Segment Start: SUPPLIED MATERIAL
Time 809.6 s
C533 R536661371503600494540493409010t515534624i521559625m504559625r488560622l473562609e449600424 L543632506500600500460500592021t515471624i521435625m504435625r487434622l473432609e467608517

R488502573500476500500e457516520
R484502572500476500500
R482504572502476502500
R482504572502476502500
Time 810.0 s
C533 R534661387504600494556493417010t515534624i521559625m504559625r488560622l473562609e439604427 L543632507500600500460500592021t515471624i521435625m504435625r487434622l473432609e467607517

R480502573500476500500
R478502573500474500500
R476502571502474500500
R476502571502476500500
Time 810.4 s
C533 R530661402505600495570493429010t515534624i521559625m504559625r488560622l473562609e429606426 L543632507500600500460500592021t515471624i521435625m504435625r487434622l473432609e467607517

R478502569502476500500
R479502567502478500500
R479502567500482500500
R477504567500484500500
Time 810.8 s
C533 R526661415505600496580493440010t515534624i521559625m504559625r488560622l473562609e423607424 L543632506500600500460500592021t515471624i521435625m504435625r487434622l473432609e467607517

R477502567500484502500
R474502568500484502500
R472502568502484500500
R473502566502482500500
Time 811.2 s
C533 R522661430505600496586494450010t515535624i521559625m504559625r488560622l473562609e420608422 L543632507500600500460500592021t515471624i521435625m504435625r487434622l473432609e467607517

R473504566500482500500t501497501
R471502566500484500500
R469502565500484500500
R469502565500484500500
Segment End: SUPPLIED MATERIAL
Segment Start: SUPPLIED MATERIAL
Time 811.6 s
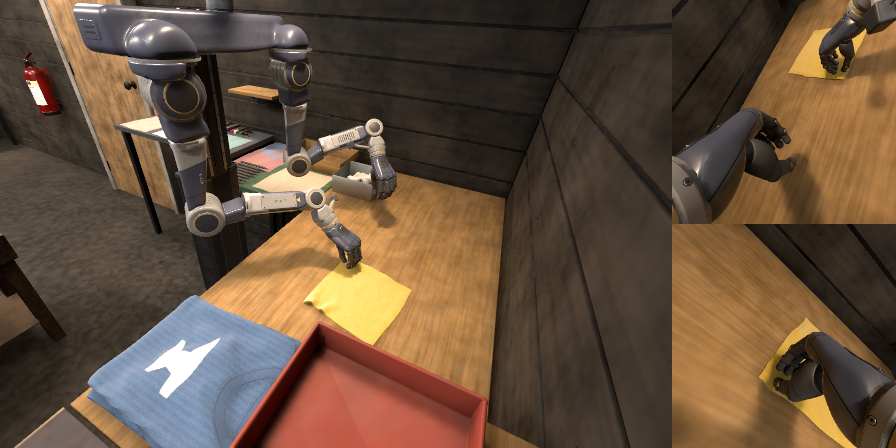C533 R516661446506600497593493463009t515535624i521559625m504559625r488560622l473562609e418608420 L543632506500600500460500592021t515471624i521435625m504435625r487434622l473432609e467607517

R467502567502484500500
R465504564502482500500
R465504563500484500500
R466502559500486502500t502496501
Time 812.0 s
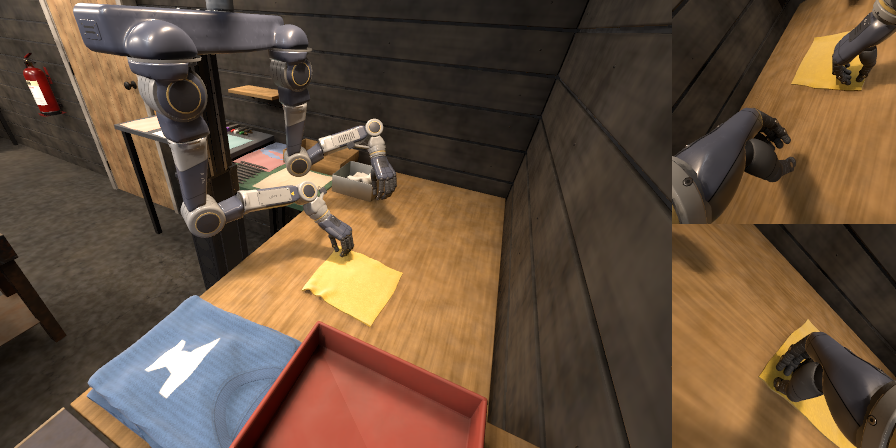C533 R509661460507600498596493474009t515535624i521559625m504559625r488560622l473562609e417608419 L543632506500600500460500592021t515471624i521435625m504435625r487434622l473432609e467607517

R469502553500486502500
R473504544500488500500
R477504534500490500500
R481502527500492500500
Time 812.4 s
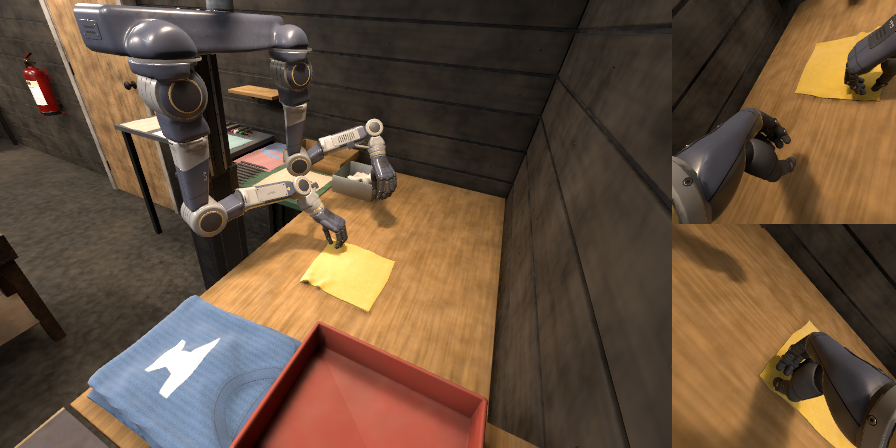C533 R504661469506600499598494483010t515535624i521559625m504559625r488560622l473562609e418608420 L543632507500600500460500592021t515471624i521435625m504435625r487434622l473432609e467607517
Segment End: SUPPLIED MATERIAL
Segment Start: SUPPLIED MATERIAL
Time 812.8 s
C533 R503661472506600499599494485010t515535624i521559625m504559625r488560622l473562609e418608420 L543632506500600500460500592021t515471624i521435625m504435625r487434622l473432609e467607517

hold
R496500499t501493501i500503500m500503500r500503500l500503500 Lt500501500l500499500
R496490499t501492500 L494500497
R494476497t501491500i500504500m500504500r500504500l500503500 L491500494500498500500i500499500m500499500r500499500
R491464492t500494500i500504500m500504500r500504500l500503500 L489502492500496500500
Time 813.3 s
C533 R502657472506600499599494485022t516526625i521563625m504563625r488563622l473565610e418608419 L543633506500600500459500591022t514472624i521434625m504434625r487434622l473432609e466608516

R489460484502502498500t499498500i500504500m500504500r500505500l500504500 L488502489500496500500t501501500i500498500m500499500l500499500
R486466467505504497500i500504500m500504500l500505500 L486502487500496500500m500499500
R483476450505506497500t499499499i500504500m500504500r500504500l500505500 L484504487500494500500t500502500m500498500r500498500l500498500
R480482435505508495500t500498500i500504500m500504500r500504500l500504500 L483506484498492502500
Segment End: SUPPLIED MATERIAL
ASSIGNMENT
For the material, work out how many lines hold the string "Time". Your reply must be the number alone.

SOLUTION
10